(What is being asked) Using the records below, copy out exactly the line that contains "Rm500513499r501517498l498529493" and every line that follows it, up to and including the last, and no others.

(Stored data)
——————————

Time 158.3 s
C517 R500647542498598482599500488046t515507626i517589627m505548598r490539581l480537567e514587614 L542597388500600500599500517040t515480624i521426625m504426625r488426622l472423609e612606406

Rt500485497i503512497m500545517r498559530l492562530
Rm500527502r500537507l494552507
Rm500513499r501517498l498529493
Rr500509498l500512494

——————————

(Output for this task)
Rm500513499r501517498l498529493
Rr500509498l500512494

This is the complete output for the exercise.